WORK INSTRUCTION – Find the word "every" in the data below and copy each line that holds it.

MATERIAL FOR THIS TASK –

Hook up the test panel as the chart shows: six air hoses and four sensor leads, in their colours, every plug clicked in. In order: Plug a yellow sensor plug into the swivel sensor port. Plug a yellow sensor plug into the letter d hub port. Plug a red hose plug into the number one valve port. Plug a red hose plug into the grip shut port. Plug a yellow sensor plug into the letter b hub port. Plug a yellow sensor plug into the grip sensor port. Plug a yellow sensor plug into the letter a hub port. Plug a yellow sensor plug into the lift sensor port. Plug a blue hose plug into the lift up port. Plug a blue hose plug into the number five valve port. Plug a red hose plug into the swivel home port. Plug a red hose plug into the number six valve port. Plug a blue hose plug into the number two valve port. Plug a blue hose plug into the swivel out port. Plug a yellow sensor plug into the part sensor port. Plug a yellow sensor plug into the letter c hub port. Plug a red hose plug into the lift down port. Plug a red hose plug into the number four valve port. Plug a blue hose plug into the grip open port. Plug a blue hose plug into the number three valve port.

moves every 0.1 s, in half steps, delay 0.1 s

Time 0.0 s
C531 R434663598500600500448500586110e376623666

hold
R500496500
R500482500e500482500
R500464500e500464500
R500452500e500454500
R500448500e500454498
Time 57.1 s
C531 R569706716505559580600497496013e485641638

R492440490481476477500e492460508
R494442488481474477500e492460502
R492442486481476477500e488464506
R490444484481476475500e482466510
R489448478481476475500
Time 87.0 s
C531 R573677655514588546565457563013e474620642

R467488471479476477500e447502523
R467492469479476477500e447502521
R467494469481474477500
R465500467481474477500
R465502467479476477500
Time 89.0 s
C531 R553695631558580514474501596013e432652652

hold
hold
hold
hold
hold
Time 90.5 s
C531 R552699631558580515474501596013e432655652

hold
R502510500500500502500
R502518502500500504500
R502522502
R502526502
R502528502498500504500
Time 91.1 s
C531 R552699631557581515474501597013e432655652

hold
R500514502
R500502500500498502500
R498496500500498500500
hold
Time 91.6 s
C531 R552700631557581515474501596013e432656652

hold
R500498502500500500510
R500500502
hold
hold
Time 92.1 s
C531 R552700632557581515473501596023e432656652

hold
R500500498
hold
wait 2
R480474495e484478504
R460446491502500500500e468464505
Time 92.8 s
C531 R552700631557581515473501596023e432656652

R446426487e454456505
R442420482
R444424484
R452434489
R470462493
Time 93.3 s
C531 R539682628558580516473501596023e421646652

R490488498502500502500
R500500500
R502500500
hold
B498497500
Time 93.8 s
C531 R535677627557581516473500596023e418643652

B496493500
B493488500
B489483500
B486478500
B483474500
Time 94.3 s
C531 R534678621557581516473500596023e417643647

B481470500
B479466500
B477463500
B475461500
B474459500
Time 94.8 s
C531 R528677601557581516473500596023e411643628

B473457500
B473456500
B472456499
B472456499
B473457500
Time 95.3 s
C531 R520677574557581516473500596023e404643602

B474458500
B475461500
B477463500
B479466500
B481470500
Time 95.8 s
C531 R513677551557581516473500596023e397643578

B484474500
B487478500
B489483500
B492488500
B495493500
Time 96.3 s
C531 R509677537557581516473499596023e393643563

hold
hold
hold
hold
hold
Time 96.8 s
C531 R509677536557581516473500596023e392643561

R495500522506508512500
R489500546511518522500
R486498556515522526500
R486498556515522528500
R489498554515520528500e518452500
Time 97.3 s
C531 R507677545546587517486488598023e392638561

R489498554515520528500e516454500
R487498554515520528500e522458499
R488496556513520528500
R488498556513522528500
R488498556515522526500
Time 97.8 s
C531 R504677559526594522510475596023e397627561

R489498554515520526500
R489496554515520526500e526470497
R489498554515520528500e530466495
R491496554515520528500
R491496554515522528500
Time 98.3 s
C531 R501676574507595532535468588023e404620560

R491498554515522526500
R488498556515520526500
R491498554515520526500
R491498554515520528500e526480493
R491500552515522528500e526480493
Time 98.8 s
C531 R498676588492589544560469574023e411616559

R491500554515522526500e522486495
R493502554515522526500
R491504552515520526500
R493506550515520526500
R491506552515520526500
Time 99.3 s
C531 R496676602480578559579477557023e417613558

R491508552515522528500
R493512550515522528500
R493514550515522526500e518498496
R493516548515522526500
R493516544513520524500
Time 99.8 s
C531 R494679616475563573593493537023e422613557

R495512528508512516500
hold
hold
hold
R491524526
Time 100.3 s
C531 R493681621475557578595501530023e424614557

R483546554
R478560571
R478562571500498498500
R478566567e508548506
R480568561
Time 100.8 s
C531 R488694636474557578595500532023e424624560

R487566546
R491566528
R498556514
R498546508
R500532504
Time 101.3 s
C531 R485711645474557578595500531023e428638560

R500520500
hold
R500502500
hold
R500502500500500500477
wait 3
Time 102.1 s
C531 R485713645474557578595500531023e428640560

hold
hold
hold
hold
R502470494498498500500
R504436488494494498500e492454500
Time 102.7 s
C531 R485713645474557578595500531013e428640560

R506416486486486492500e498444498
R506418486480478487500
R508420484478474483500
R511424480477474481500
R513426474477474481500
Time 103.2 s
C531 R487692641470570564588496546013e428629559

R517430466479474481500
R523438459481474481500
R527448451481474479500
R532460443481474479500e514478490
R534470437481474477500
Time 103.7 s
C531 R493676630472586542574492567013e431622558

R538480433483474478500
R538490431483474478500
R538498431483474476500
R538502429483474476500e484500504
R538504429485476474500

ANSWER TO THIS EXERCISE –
Hook up the test panel as the chart shows: six air hoses and four sensor leads, in their colours, every plug clicked in. In order: Plug a yellow sensor plug into the swivel sensor port. Plug a yellow sensor plug into the letter d hub port. Plug a red hose plug into the number one valve port. Plug a red hose plug into the grip shut port. Plug a yellow sensor plug into the letter b hub port. Plug a yellow sensor plug into the grip sensor port. Plug a yellow sensor plug into the letter a hub port. Plug a yellow sensor plug into the lift sensor port. Plug a blue hose plug into the lift up port. Plug a blue hose plug into the number five valve port. Plug a red hose plug into the swivel home port. Plug a red hose plug into the number six valve port. Plug a blue hose plug into the number two valve port. Plug a blue hose plug into the swivel out port. Plug a yellow sensor plug into the part sensor port. Plug a yellow sensor plug into the letter c hub port. Plug a red hose plug into the lift down port. Plug a red hose plug into the number four valve port. Plug a blue hose plug into the grip open port. Plug a blue hose plug into the number three valve port.
moves every 0.1 s, in half steps, delay 0.1 s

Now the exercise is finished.